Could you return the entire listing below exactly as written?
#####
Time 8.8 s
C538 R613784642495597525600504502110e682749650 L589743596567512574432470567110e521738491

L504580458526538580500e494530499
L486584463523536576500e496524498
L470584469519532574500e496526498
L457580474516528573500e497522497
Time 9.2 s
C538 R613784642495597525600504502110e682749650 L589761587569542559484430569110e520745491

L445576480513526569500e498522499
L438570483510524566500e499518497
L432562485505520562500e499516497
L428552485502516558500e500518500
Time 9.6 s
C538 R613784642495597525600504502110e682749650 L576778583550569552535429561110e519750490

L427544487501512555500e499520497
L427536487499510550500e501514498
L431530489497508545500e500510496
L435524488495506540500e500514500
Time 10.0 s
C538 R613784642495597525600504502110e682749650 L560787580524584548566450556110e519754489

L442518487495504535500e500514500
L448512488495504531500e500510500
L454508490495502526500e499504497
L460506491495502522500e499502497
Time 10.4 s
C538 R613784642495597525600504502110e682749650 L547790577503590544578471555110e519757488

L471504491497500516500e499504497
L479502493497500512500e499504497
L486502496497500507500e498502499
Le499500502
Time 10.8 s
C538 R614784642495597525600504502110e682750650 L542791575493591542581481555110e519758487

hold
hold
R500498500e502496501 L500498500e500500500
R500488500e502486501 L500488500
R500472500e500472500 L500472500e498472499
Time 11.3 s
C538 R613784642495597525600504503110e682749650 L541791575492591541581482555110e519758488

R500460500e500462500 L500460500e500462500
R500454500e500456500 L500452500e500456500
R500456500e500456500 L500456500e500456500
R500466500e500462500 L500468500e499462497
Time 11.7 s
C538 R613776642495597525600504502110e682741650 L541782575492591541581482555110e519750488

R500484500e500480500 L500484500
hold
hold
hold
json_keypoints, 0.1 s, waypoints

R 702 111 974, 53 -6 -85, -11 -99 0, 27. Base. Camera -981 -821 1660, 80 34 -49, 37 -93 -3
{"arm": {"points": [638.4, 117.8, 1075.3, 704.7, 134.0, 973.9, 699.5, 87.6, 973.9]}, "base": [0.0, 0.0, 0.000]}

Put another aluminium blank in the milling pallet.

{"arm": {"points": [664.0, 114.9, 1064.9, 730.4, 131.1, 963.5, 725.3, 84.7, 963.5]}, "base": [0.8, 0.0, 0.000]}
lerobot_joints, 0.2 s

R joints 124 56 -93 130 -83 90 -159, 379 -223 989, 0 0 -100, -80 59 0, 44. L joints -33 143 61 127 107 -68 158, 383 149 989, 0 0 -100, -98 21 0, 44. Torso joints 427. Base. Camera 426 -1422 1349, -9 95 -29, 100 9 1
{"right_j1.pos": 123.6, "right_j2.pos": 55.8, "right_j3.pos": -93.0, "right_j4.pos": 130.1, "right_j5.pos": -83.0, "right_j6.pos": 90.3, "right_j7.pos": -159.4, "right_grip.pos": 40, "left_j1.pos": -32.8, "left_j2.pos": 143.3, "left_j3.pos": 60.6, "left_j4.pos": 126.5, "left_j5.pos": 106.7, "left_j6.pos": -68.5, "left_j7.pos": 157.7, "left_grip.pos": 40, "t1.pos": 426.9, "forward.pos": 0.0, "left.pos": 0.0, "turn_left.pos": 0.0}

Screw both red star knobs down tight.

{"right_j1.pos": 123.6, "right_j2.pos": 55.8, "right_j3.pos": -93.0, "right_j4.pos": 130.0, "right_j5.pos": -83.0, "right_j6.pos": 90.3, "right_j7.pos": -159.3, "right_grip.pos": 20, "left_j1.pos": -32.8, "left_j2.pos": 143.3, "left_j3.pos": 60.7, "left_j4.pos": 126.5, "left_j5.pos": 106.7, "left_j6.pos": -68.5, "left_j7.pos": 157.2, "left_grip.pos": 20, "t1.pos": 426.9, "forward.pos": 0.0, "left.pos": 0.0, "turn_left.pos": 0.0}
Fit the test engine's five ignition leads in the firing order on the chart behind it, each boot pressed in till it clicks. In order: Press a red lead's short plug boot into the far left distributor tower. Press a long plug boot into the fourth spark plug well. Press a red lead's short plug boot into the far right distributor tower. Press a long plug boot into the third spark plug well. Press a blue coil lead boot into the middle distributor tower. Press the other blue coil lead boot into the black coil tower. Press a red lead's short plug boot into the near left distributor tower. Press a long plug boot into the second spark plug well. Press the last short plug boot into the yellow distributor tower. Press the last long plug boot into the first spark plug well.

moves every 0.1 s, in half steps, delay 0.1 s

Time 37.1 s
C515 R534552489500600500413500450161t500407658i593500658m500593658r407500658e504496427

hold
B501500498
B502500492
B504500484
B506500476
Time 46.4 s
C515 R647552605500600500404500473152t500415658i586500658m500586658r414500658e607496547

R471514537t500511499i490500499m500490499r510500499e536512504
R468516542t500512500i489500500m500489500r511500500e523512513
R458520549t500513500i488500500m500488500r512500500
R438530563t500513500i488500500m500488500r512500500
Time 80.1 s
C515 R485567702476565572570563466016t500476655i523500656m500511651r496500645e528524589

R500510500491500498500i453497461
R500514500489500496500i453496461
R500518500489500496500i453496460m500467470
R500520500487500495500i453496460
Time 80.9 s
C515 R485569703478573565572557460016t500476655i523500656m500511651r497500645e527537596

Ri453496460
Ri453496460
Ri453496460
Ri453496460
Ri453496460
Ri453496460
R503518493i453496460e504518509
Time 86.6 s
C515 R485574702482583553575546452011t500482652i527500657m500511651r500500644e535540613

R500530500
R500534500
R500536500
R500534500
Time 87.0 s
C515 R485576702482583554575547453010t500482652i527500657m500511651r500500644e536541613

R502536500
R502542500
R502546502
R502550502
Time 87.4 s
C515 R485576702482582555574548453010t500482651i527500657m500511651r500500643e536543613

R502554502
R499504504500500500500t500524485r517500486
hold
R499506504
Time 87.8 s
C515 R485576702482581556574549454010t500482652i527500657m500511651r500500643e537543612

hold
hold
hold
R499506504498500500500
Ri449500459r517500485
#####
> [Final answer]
Time 8.8 s
C538 R613784642495597525600504502110e682749650 L589743596567512574432470567110e521738491

L504580458526538580500e494530499
L486584463523536576500e496524498
L470584469519532574500e496526498
L457580474516528573500e497522497
Time 9.2 s
C538 R613784642495597525600504502110e682749650 L589761587569542559484430569110e520745491

L445576480513526569500e498522499
L438570483510524566500e499518497
L432562485505520562500e499516497
L428552485502516558500e500518500
Time 9.6 s
C538 R613784642495597525600504502110e682749650 L576778583550569552535429561110e519750490

L427544487501512555500e499520497
L427536487499510550500e501514498
L431530489497508545500e500510496
L435524488495506540500e500514500
Time 10.0 s
C538 R613784642495597525600504502110e682749650 L560787580524584548566450556110e519754489

L442518487495504535500e500514500
L448512488495504531500e500510500
L454508490495502526500e499504497
L460506491495502522500e499502497
Time 10.4 s
C538 R613784642495597525600504502110e682749650 L547790577503590544578471555110e519757488

L471504491497500516500e499504497
L479502493497500512500e499504497
L486502496497500507500e498502499
Le499500502
Time 10.8 s
C538 R614784642495597525600504502110e682750650 L542791575493591542581481555110e519758487

hold
hold
R500498500e502496501 L500498500e500500500
R500488500e502486501 L500488500
R500472500e500472500 L500472500e498472499
Time 11.3 s
C538 R613784642495597525600504503110e682749650 L541791575492591541581482555110e519758488

R500460500e500462500 L500460500e500462500
R500454500e500456500 L500452500e500456500
R500456500e500456500 L500456500e500456500
R500466500e500462500 L500468500e499462497
Time 11.7 s
C538 R613776642495597525600504502110e682741650 L541782575492591541581482555110e519750488

R500484500e500480500 L500484500
hold
hold
hold
json_keypoints, 0.1 s, waypoints

R 702 111 974, 53 -6 -85, -11 -99 0, 27. Base. Camera -981 -821 1660, 80 34 -49, 37 -93 -3
{"arm": {"points": [638.4, 117.8, 1075.3, 704.7, 134.0, 973.9, 699.5, 87.6, 973.9]}, "base": [0.0, 0.0, 0.000]}

Put another aluminium blank in the milling pallet.

{"arm": {"points": [664.0, 114.9, 1064.9, 730.4, 131.1, 963.5, 725.3, 84.7, 963.5]}, "base": [0.8, 0.0, 0.000]}
lerobot_joints, 0.2 s

R joints 124 56 -93 130 -83 90 -159, 379 -223 989, 0 0 -100, -80 59 0, 44. L joints -33 143 61 127 107 -68 158, 383 149 989, 0 0 -100, -98 21 0, 44. Torso joints 427. Base. Camera 426 -1422 1349, -9 95 -29, 100 9 1
{"right_j1.pos": 123.6, "right_j2.pos": 55.8, "right_j3.pos": -93.0, "right_j4.pos": 130.1, "right_j5.pos": -83.0, "right_j6.pos": 90.3, "right_j7.pos": -159.4, "right_grip.pos": 40, "left_j1.pos": -32.8, "left_j2.pos": 143.3, "left_j3.pos": 60.6, "left_j4.pos": 126.5, "left_j5.pos": 106.7, "left_j6.pos": -68.5, "left_j7.pos": 157.7, "left_grip.pos": 40, "t1.pos": 426.9, "forward.pos": 0.0, "left.pos": 0.0, "turn_left.pos": 0.0}

Screw both red star knobs down tight.

{"right_j1.pos": 123.6, "right_j2.pos": 55.8, "right_j3.pos": -93.0, "right_j4.pos": 130.0, "right_j5.pos": -83.0, "right_j6.pos": 90.3, "right_j7.pos": -159.3, "right_grip.pos": 20, "left_j1.pos": -32.8, "left_j2.pos": 143.3, "left_j3.pos": 60.7, "left_j4.pos": 126.5, "left_j5.pos": 106.7, "left_j6.pos": -68.5, "left_j7.pos": 157.2, "left_grip.pos": 20, "t1.pos": 426.9, "forward.pos": 0.0, "left.pos": 0.0, "turn_left.pos": 0.0}
Fit the test engine's five ignition leads in the firing order on the chart behind it, each boot pressed in till it clicks. In order: Press a red lead's short plug boot into the far left distributor tower. Press a long plug boot into the fourth spark plug well. Press a red lead's short plug boot into the far right distributor tower. Press a long plug boot into the third spark plug well. Press a blue coil lead boot into the middle distributor tower. Press the other blue coil lead boot into the black coil tower. Press a red lead's short plug boot into the near left distributor tower. Press a long plug boot into the second spark plug well. Press the last short plug boot into the yellow distributor tower. Press the last long plug boot into the first spark plug well.

moves every 0.1 s, in half steps, delay 0.1 s

Time 37.1 s
C515 R534552489500600500413500450161t500407658i593500658m500593658r407500658e504496427

hold
B501500498
B502500492
B504500484
B506500476
Time 46.4 s
C515 R647552605500600500404500473152t500415658i586500658m500586658r414500658e607496547

R471514537t500511499i490500499m500490499r510500499e536512504
R468516542t500512500i489500500m500489500r511500500e523512513
R458520549t500513500i488500500m500488500r512500500
R438530563t500513500i488500500m500488500r512500500
Time 80.1 s
C515 R485567702476565572570563466016t500476655i523500656m500511651r496500645e528524589

R500510500491500498500i453497461
R500514500489500496500i453496461
R500518500489500496500i453496460m500467470
R500520500487500495500i453496460
Time 80.9 s
C515 R485569703478573565572557460016t500476655i523500656m500511651r497500645e527537596

Ri453496460
Ri453496460
Ri453496460
Ri453496460
Ri453496460
Ri453496460
R503518493i453496460e504518509
Time 86.6 s
C515 R485574702482583553575546452011t500482652i527500657m500511651r500500644e535540613

R500530500
R500534500
R500536500
R500534500
Time 87.0 s
C515 R485576702482583554575547453010t500482652i527500657m500511651r500500644e536541613

R502536500
R502542500
R502546502
R502550502
Time 87.4 s
C515 R485576702482582555574548453010t500482651i527500657m500511651r500500643e536543613

R502554502
R499504504500500500500t500524485r517500486
hold
R499506504
Time 87.8 s
C515 R485576702482581556574549454010t500482652i527500657m500511651r500500643e537543612

hold
hold
hold
R499506504498500500500
Ri449500459r517500485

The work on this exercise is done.